Schule ist auch Ausgleich

Besonders unterschätzt werde der fehlende Ausgleich durch Schule und Hort für Kinder in psychosozial schwächeren Familien, betont Kronberger. In Familien mit chronisch oder psychisch kranken Eltern sei die Anspannung, jetzt wo auch die Kinder die ganze Zeit zu Hause seien, besonders hoch – diese „stillen“ Kinder würden sich aber am seltensten melden, weil sie es gewohnt seien, viel auszuhalten. Gerade ihnen würden Ansprechpersonen und Struktur, Werte und Normen aus Schule und Hort besonders fehlen.

Armut bleibt länger Thema

Viele Probleme werden mit dem Ende der Pandemie nicht gleich verschwinden, sind sich die Experten sicher. Gerade die finanziellen Folgen seien in vielen Familien durch Jobverlust und Kurzarbeit zu drastisch, so Keßelring, die Armutsgefährdung werde weiter zunehmen, ist sich Kapitany sicher. Eine Herausforderung werde auch, wenn ältere Personen und Risikopatienten weiter nicht raus dürften, während die Zwangspause für den Rest vorbei sei: „Da wird noch was auf uns zukommen“, so Keßelring.

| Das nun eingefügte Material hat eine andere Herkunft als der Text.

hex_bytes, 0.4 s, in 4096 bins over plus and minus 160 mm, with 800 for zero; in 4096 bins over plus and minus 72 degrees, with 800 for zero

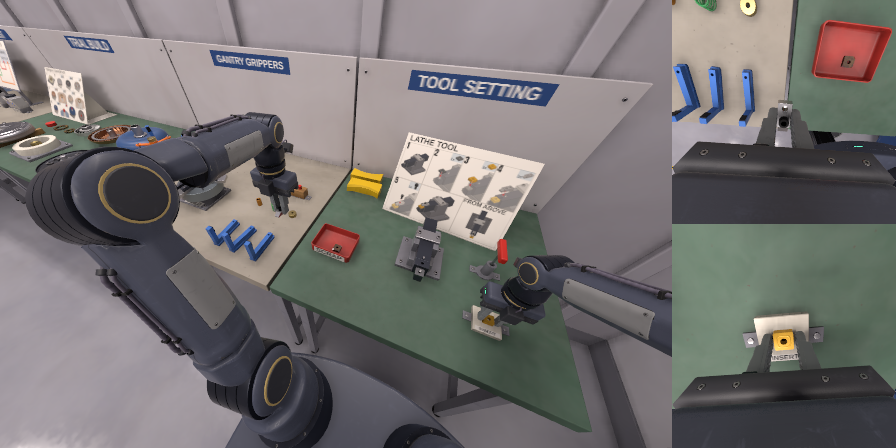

Bei allen Problemen gebe es aber auch viele Familien, die die Krise gut meistern, betonen Satke und Kronberger. In einem guten Elternhaus ermögliche die zusätzliche Nähe auch die Möglichkeit mehr zusammenzuwachsen, die Eltern würden vom Leben der Kinder mehr mitbekommen – und umgekehrt. „Sehr viele machen das sehr gut“, sagt Kronberger. Wichtig sei bei Problemen zu vermitteln, dass man damit nicht alleine sei, dass man darüber reden und jederzeit Hilfe holen könne, sagt Kapitany. Er hoffe, dass auch über die aktuelle Krise hinaus dafür genug Geld und Ressourcen da sind.